I found this digital filter in code I am working on. It is a low pass filter. In the code it is called an "alpha filter", but it is not the same as the alpha filter mentioned here.
I post the relevant code below:
float alpha = 0.7;
float prev = 0.0;
float filter(float sample) {
float filtered = (sample * alpha) + (prev * (1.0 - alpha));
prev = sample;
return filtered;
}
It looks like alpha should be in range $[0, 1]$. By increasing alpha
, the filter tracks the measurement with less delay, but lets more noise through.
I am tasked with writing library functions, and I would like to give this thing its proper name, and hopefully link to a Wikipedia article in the doc tags.
Answer
I'm new, so I can't add this comment to Matt L.'s answer.

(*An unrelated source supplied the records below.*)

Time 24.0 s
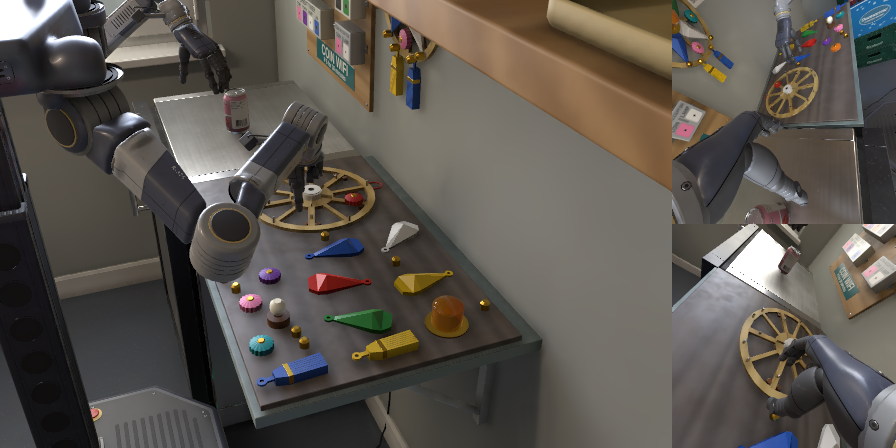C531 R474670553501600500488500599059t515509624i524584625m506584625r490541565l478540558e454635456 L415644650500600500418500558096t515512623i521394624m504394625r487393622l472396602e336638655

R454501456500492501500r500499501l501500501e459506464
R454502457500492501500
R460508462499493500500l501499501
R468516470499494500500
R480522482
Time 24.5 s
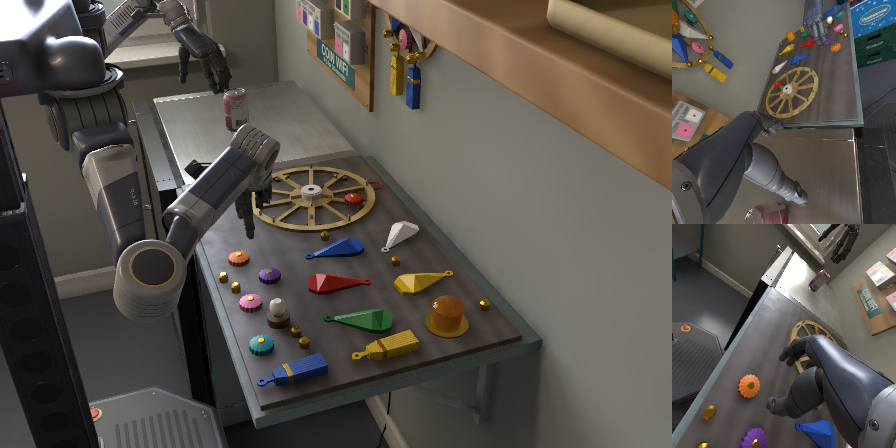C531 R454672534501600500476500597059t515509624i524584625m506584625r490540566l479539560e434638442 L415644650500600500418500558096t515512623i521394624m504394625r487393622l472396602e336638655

It is not an exponential filter, the equation is actually:
$$ y[n] \ = \ \alpha \, x[n] \ + \ ( 1 - \alpha ) \, x[n-1] $$
So it is a very short FIR filter, not an IIR filter. I'm not expert enough to know a specific name.
Ced
============================================= Followup:
I want to thank everyone for their upvotes. Yes, I've contributed to comp.dsp and I am a blogger at dsprelated.com.
Like all of you, I suspect that the intent of the function was to be an exponential filter and was coded erroneously.
If I were to name the filter as coded, I would call it a "Linear Interpolation Filter", or perhaps a "Subsamplesize Time Shift filter" when $\alpha$ is between zero and one. It would make more sense as such if the $\alpha$ and $(1-\alpha)$ coefficients were reversed.